Review shows pharmaceutical therapies targeting microglia are on the rise

Even with modern medicine, treating brain diseases like Alzheimer’s, multiple sclerosis, schizophrenia, and major depression remains a challenging feat. One reason is that as we learn more about these brain disorders, the more we realize that multiple brain cells and signaling cascades are often affected at the same time.

One cell population, however, seems to be a hub of profound changes across diseases and disorders in the brain. Known as microglia, these are the resident immune cells of the central nervous system (CNS), though they do more than just defend against threats. Microglia also help with the development and function of other brain components, including neurons, astrocytes, and oligodendrocytes, and they support our synapses. Due to their broad functions, microglial cells are the target of many pharmacological therapies for disease prevention, diagnosis, and resolution.

In their newly published review in Trends in Pharmacological Sciences, Eva Šimončičovà and Elisa Gonçalves de Andrade (Tremblay Lab) examine the changes in research for pharmaceutical therapies targeting microglia and discuss what the future holds for this field.


While broadly inhibiting brain inflammation (to which microglia are considered major contributors) seemed like an effective approach to treat the symptoms of numerous CNS diseases in the past, the co-authors found that the picture is more complex these days. Research increasingly shows the microglial population is comprised of diverse cellular states and subtypes that may vary in their gene expression profile, metabolism, and functions.

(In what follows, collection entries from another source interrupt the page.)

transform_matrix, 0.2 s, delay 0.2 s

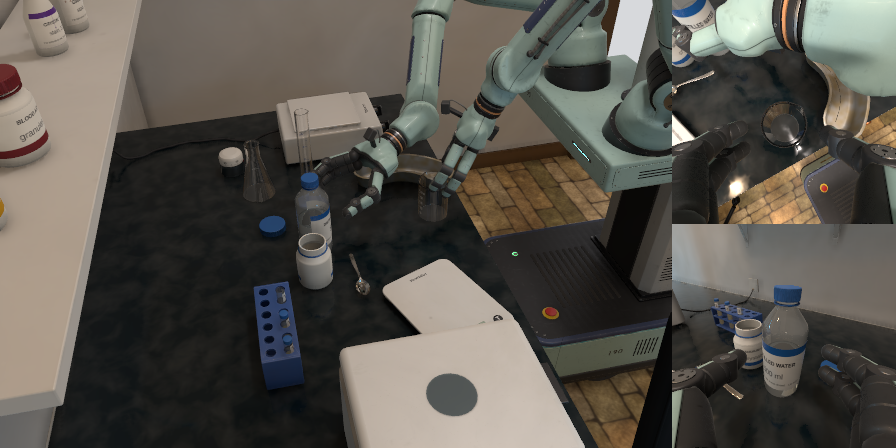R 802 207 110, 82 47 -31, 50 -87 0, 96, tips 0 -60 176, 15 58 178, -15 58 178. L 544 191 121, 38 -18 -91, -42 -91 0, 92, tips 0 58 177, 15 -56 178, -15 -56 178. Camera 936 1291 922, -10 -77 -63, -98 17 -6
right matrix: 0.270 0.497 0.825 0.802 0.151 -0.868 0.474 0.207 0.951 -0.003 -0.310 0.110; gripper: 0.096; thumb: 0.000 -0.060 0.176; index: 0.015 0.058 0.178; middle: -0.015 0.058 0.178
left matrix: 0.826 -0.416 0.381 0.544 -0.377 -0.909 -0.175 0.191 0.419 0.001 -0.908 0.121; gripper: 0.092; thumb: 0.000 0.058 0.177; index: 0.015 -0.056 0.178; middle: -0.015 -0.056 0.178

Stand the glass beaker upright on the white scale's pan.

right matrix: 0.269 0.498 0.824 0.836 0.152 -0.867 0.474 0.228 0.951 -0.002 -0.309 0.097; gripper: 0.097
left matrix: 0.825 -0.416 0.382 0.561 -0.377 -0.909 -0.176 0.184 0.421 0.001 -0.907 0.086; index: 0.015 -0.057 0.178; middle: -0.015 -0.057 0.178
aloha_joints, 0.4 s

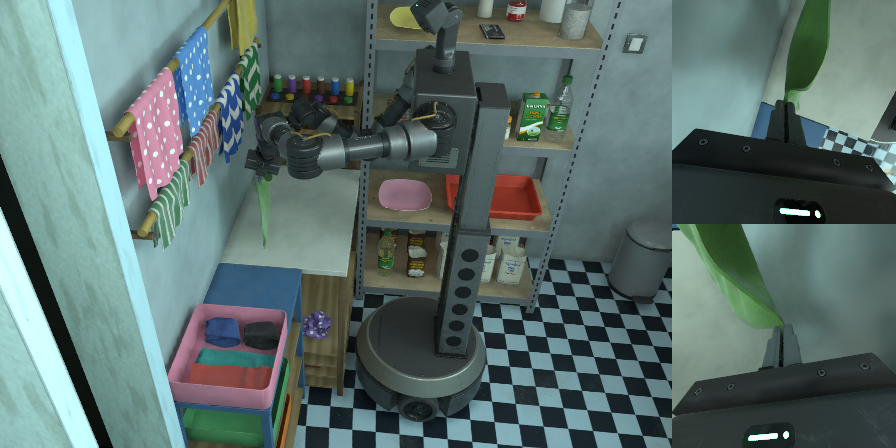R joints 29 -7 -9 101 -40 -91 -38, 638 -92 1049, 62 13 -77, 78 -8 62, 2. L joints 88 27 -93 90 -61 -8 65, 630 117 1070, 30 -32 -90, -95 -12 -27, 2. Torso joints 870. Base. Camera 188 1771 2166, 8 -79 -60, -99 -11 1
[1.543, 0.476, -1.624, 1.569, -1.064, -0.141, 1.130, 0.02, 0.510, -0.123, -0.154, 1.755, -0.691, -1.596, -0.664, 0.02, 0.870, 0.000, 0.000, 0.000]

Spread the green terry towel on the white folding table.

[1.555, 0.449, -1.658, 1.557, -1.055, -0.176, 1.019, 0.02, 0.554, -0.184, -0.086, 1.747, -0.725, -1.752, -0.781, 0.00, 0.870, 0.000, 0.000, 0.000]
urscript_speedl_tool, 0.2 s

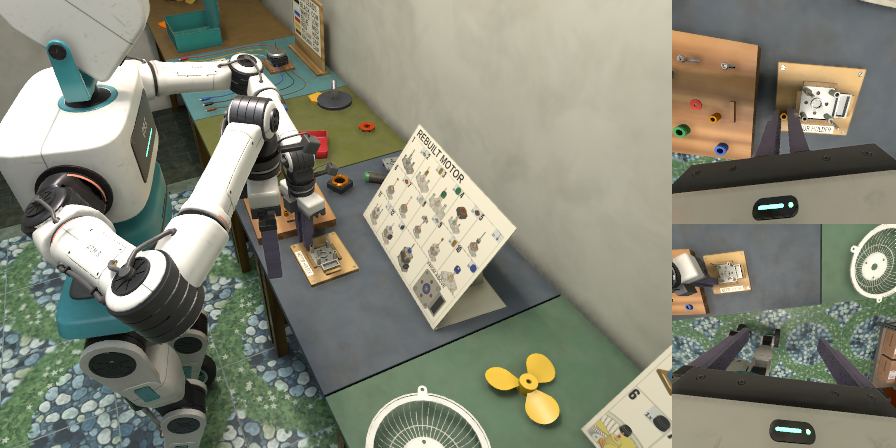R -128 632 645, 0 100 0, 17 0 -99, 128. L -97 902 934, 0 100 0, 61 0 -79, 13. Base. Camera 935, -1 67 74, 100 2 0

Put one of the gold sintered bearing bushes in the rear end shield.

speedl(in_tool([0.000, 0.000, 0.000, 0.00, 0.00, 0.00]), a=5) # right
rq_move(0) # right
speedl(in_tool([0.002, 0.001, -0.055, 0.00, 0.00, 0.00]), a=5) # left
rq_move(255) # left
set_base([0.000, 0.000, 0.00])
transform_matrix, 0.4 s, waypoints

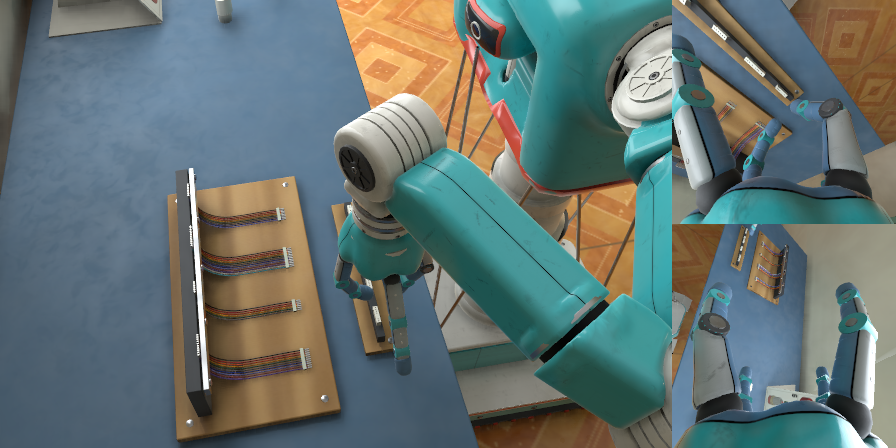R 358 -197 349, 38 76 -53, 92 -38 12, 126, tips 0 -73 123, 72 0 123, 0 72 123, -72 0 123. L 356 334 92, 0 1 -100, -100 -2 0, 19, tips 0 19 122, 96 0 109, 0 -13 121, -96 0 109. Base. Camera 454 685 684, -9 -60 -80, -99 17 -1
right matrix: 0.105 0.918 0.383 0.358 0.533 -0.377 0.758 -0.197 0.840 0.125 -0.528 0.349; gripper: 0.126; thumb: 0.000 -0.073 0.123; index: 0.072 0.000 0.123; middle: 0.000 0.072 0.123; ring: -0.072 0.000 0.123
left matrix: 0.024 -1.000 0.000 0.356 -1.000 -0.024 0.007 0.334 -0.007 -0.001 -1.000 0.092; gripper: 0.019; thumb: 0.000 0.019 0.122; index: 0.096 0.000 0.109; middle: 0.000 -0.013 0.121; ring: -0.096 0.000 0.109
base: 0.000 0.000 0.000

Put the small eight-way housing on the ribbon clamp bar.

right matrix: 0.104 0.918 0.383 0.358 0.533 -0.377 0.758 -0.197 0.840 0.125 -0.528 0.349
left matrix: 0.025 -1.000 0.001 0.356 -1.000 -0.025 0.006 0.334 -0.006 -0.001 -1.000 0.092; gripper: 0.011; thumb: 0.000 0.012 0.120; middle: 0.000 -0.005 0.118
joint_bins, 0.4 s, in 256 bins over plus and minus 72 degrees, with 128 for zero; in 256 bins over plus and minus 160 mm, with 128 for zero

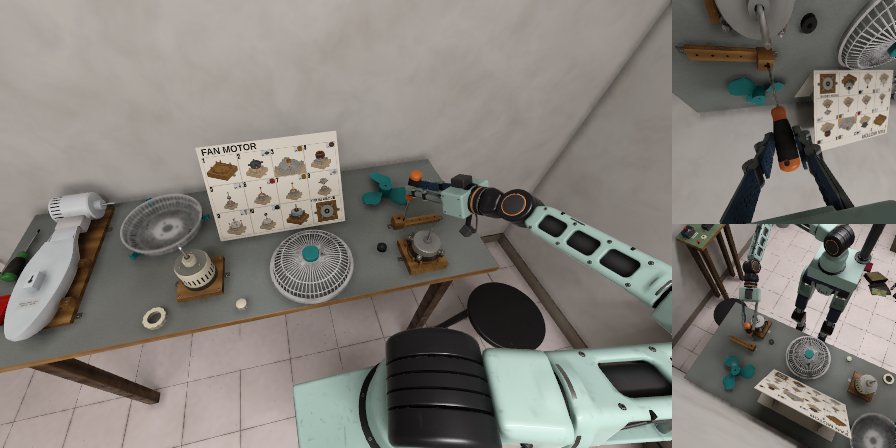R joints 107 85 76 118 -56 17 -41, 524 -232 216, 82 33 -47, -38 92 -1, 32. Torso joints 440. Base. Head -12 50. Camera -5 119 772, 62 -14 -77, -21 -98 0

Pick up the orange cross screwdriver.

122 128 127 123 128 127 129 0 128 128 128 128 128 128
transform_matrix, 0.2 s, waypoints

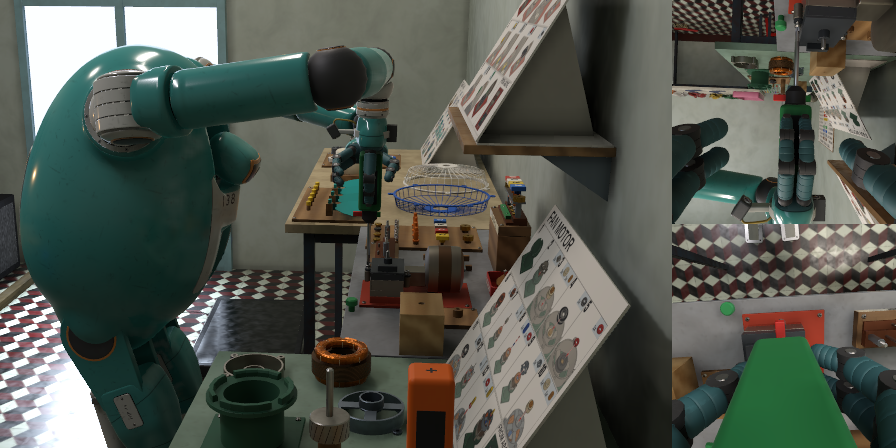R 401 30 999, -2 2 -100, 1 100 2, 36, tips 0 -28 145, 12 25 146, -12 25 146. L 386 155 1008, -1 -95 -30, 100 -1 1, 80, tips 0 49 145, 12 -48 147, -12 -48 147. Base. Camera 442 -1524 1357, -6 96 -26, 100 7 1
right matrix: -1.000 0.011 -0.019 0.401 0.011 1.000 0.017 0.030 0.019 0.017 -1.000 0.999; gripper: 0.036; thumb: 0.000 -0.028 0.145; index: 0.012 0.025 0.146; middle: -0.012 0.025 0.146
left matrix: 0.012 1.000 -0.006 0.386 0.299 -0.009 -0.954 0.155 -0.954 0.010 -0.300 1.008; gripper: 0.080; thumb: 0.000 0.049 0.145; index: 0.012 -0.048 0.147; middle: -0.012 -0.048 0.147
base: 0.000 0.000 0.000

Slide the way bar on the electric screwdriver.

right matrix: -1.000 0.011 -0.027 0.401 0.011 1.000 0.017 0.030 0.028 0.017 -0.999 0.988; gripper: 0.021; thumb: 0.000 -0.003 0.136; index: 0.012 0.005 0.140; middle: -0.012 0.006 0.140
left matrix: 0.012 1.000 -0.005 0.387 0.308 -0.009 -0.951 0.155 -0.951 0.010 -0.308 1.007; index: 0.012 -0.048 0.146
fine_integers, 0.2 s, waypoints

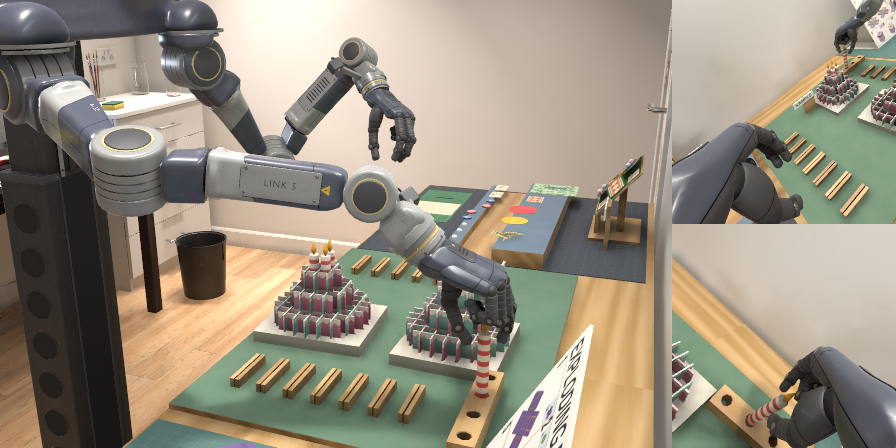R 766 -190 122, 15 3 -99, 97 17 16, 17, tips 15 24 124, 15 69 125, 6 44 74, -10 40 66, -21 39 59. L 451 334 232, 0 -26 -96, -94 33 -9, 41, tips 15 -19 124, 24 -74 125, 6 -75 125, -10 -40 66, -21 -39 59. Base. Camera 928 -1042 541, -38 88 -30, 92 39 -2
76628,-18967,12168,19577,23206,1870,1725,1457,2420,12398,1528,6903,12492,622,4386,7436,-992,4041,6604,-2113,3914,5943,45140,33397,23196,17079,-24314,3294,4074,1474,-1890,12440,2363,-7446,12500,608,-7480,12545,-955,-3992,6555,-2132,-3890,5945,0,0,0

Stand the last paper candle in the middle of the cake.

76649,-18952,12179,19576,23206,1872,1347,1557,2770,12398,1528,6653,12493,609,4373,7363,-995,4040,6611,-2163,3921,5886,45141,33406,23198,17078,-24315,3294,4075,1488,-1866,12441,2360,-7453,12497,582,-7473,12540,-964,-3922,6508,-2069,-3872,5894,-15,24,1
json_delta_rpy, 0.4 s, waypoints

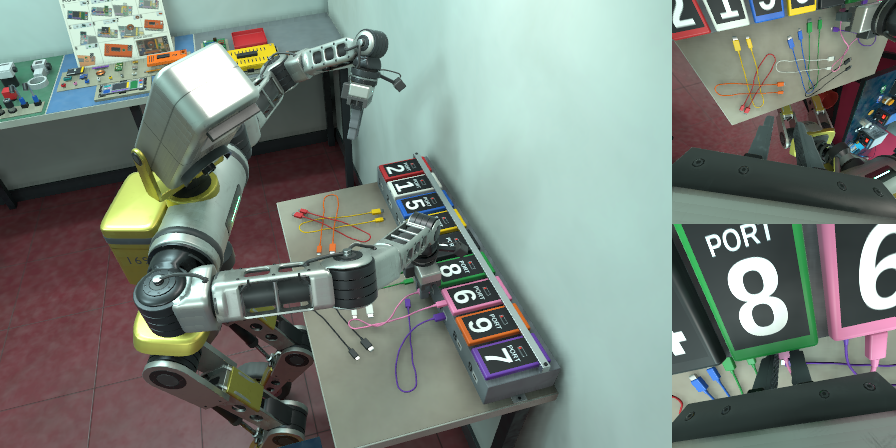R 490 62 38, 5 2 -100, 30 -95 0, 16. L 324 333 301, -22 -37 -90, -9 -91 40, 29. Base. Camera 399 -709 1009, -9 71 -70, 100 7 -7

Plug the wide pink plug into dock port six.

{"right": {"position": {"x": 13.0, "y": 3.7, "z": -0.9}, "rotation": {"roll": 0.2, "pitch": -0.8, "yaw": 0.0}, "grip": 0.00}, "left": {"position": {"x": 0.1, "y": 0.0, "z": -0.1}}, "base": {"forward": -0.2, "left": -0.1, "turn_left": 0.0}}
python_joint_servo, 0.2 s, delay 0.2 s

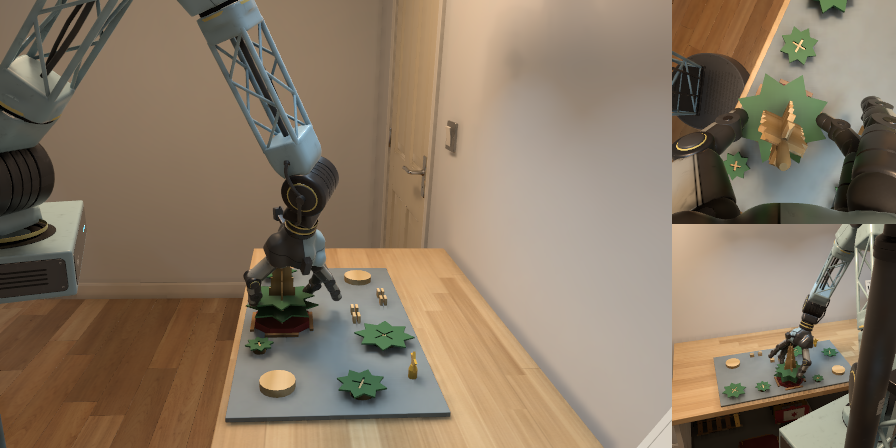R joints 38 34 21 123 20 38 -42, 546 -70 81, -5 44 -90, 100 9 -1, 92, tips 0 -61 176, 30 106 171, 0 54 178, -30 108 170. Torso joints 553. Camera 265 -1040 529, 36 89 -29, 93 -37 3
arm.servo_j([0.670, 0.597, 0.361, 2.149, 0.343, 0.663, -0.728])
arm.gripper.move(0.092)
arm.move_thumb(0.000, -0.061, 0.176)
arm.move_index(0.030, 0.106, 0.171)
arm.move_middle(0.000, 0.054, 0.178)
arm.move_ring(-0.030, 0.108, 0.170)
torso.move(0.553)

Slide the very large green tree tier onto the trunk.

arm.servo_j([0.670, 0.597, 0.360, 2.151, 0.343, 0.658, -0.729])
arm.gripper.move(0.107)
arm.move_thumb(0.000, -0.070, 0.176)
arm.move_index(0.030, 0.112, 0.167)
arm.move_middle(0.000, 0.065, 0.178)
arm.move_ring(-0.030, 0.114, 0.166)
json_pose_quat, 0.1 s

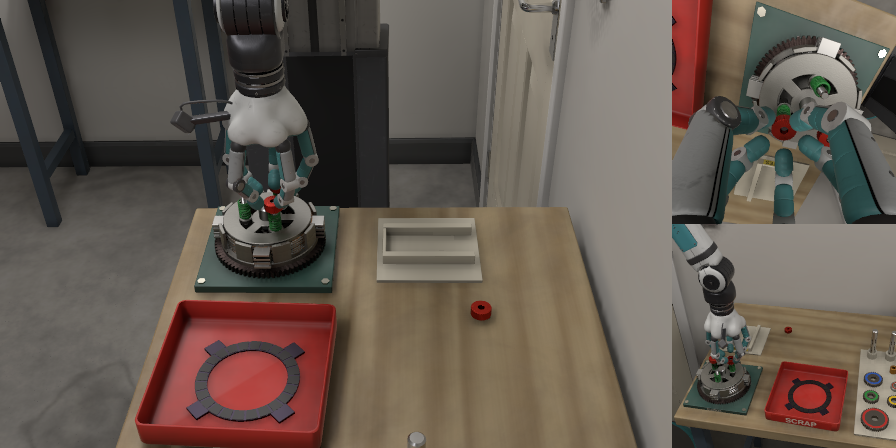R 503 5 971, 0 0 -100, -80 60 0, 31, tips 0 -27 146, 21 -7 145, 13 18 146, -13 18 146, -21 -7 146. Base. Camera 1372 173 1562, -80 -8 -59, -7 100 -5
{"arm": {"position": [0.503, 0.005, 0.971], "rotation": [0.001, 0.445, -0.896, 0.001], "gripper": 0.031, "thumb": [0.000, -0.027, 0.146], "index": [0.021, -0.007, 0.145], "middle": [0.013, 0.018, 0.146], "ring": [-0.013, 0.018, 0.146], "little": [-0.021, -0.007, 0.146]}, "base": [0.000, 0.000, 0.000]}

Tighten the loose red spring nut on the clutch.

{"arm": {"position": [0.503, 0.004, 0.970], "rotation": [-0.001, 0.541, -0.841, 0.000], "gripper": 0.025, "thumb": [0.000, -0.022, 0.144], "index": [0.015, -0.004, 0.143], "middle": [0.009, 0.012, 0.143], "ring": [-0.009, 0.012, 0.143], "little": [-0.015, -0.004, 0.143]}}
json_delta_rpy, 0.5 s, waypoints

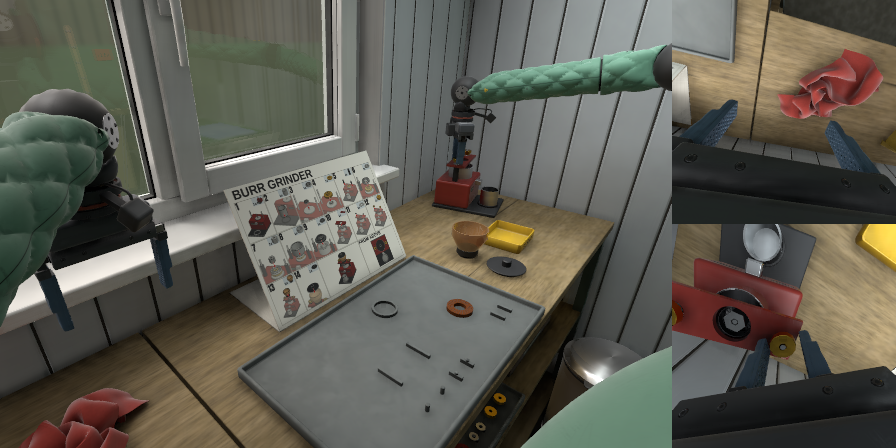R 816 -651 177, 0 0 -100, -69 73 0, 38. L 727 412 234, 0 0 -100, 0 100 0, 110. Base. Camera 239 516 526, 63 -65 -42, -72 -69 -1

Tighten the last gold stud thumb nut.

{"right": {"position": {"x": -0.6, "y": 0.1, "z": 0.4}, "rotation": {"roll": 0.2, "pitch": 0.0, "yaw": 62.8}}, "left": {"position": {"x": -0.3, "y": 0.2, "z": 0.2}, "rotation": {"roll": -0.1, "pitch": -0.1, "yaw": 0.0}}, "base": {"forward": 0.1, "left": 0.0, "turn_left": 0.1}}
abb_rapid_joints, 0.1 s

This diversity could mean microglia play both positive and negative roles across pathological conditions, and pharmaceutical therapies could selectively target these differences to prevent or treat CNS diseases.

Along with summarizing the current areas of opportunity for these therapies, Šimončičovà and Gonçalves de Andrade also emphasize in their review the need to strive for a greater specificity to advance the efficacy of such microglial treatments.